INTRODUCTION: The scope of this study was to identify potential genes as a promising biomarker in diagnosing cholangiocarcinoma (CCA) or differentiating the subtypes of CCA. In this study, we used Gene Expression Omnibus (GEO)-NCBI data sets as promising open sources to perform integrative analysis.
METHODS: The gene expression data sets of intrahepatic CCA (iCCA) and extrahepatic CCA (eCCA) were retrieved from GEO, and the statistical analysis of GSE45001 (iCCA), GSE76311 (iCCA), and GSE132305 (eCCA) was performed to identify significantly expressed genes. The association of listed genes with CCA was checked via text-mining approaches. For CCA, the details were provided by discussing its relations with our results. Then, the pathway analysis was performed to identify common pathways both in iCCA and eCCA.

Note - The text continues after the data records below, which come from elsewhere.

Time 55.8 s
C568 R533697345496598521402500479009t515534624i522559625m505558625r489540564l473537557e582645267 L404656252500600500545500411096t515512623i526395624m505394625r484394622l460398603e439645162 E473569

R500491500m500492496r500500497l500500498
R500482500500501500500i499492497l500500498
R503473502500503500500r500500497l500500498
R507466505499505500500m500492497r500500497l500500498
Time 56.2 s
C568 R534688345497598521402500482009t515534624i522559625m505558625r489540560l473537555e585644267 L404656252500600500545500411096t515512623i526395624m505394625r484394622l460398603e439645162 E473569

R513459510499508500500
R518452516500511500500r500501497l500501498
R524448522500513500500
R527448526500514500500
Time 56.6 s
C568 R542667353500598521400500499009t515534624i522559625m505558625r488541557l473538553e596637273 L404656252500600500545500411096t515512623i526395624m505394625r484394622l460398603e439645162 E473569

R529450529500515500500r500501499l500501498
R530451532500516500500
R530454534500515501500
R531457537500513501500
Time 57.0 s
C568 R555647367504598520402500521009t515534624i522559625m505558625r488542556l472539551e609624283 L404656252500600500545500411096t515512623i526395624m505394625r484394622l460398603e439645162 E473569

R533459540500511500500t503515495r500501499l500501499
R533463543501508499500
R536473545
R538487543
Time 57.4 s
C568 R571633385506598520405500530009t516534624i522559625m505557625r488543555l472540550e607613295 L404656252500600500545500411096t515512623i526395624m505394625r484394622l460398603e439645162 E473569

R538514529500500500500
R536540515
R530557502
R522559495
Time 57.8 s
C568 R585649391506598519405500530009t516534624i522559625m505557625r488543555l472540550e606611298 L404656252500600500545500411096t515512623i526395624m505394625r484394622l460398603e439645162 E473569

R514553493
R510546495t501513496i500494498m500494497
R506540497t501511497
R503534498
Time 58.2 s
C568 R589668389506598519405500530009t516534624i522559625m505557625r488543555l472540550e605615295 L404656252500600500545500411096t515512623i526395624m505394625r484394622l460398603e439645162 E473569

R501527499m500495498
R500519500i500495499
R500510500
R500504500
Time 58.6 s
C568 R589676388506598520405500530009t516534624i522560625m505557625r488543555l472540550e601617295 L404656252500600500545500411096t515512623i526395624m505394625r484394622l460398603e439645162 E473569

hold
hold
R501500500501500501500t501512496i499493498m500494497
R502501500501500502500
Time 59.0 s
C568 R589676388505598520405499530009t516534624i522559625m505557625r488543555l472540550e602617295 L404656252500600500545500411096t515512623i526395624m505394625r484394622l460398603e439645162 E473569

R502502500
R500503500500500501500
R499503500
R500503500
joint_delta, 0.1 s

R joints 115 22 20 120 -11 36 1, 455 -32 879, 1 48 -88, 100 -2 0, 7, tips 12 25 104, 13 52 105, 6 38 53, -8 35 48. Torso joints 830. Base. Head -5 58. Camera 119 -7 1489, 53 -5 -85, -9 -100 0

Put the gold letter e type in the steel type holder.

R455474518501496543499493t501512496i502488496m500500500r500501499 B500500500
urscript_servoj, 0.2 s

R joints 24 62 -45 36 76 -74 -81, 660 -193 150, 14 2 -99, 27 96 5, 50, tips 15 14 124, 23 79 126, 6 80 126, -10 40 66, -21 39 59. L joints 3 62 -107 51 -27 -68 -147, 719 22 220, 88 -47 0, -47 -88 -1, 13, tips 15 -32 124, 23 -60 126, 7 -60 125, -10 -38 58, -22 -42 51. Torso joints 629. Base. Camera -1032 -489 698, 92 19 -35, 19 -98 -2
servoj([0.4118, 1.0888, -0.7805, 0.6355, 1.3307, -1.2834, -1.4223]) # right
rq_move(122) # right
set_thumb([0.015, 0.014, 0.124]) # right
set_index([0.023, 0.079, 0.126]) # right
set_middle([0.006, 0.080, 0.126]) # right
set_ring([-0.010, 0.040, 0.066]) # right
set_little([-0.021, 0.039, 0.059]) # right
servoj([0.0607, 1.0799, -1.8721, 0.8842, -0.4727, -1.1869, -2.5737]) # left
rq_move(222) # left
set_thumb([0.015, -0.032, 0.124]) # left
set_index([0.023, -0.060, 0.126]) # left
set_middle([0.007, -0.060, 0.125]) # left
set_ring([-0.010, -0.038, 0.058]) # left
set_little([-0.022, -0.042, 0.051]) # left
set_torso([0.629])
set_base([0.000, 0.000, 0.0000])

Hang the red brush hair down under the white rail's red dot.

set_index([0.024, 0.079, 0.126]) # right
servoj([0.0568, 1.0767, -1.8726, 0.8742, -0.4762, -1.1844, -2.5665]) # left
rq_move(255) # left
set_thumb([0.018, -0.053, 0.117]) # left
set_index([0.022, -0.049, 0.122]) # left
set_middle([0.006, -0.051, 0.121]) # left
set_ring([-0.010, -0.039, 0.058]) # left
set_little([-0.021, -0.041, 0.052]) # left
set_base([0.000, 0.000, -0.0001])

RESULTS: The pathway analysis reveals that although there are common pathways between iCCA and eCCA, the associated genes within these pathways are different from one another. According to the results of upregulated gene sets, integrin cell surface interaction (R-HSA 216083), MET activates PTK2 signaling (R-HSA-8874081), degradation of the extracellular matrix (ECM) (R-HSA-1474228), nonintegrin membrane–ECM interaction (R-HSA-3000171), and assembly of collagen fibrils and other multimeric structures (R-HSA-2022090) are found as common pathways among these data sets, yet there is no reported common pathway within downregulated gene sets. A detailed study of common pathway analysis shows that COL1A1 and COL1A2 genes, whose associations with CCA have not been reported, seem promising to differentiate iCCA from eCCA. The pathway analysis also reveals that although there are common pathways between iCCA and eCCA, the associated genes within these pathways are different from one another.
DISCUSSION AND CONCLUSION: Focusing on pathways rather than genes is more promising for revealing the potential biomarkers together with providing a deeper understanding by highlighting significant pathways.